Do you remember those early days of your relationship when life was great and you were two of the luckiest people on earth? Yeah, this post is not about those times.
Do you remember how hard the first year of marriage or living together was? How each little peccadillo seemed like the one thing that might push you over the edge into insanity?
I honestly can’t remember the last time Paul and I argued, but at this stage we’ve melded our lifestyles. Over the years we’ve capitulated and landed in the center of a Venn diagram - more of the “if you can’t beat ‘em, join ‘em” area. Things he does that used to drive me nuts, I probably do now, and certainly vice versa. But in the beginning we were polar opposites.
To throw a monkey wrench into the whole deal was the fact that when we moved in together it was to a small apartment outside of Philadelphia. Neither one of us knew anyone, and we were more than an 8-hour drive from home. So when an argument got to the “that’s it, I’m going home” stage, the distance made us reconsider whether we could not, in fact, make it work.
There is one trick I used when it was hard to like each other. I’m embarrassed to say this one out loud, but it really worked. I would imagine what my life would be like if Paul were dead. And I will fully admit that in my imagination, he usually expired at my hand, but after the rush of that thought was over, I would start to think of all the things I would miss about him.
That’s where the change happened. When I recounted what I would miss, I also remembered that he was a great guy, and maybe, just maybe, the whole argument was not 100% his fault. Certainly the blame was 95% his, but maybe I shared some of the responsibility.
And that’s when I would start pondering my own part in it, and then I would ask myself what I could learn and possibly improve about myself.
The devastating news Friday from the Supreme Court has me playing the same game again. As I struggle with the actual nausea I feel from hearing the decision and contemplating what it means for half of our population, I find myself asking, “Is there anything we can learn from this?”

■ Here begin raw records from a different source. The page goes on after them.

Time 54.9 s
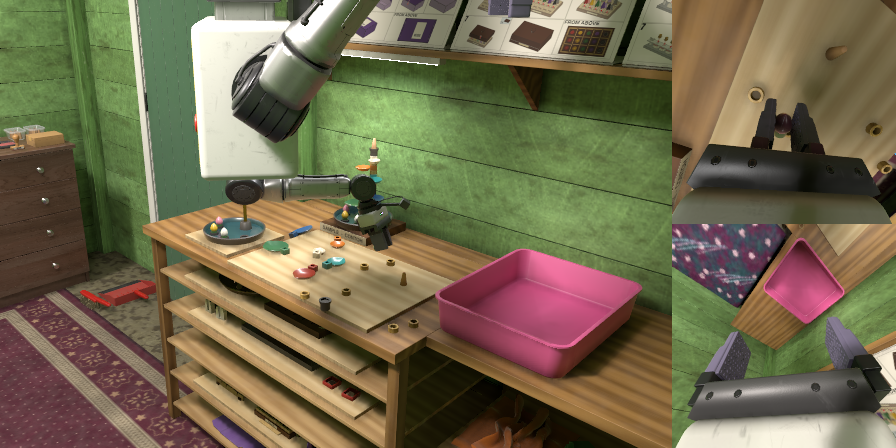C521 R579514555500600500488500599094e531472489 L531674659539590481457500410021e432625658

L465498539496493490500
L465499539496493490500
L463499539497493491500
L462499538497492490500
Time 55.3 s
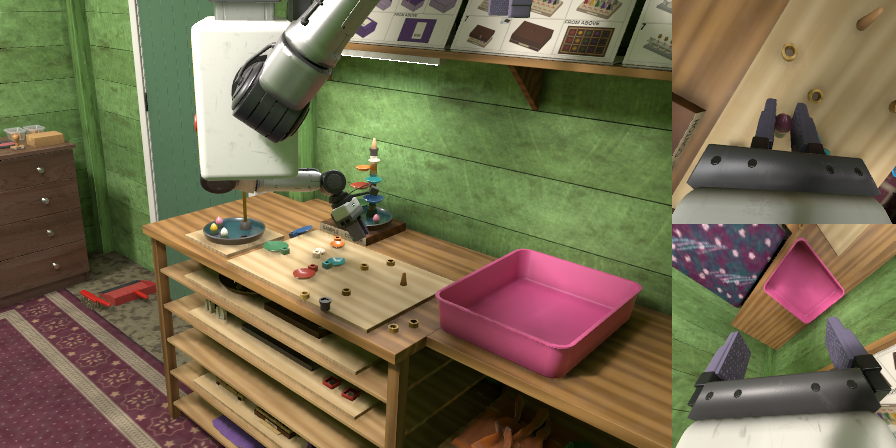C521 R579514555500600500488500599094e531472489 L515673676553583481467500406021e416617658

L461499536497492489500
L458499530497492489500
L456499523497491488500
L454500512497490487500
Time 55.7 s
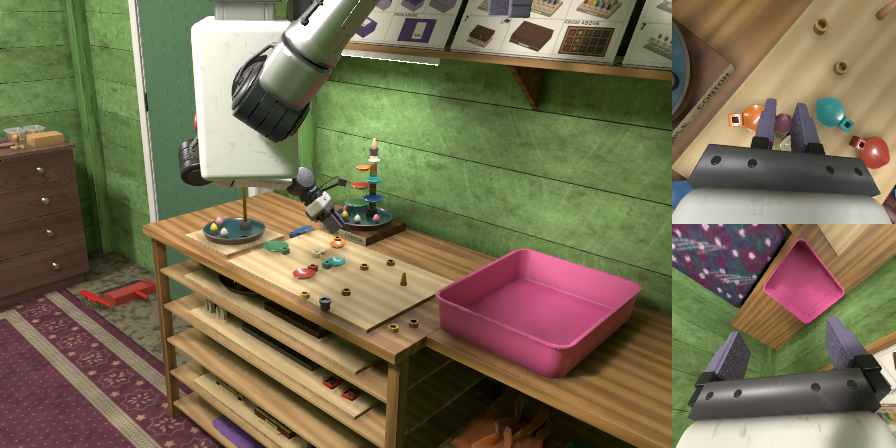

And while we can learn many things such as - don’t assume those in power have your interests in mind; don’t assume those in power have ANYTHING except keeping the power for themselves in mind, is there something on a more basic level to be learned? On a more “we the people” level?
At the risk of being perceived as a Pollyanna, or one who plays the Glad Game, I believe we can learn from any and every situation. And I believe we can learn from this as difficult as it feels.
For the first time in my life I feel like a 2nd class citizen; I feel oppressed because all of the freedoms and rights that this great country stands for and guarantees do not apply to me or to my daughter or the millions of women out there and their daughters. However, it also gives me a tiny taste of what others endure, what others experience on a much more pervasive level on a daily basis. While I fear the overturning of Roe v. Wade may be the beginning of more hideous disenfranchisement, already in this country African-Americans, Muslims, homosexuals, Native Americans, those with disabilities, and more people than I care to even think of, feel oppression every moment of their lives.
So while the defeat of Roe v. Wade sickens and angers me, it has also made me see things in a different light. While it has taken away some of my naivete and made me a little more cynical and made me fearful for the future of women and other minorities, it has given me a healthy dose of empathy and solidarity with others denied their rights.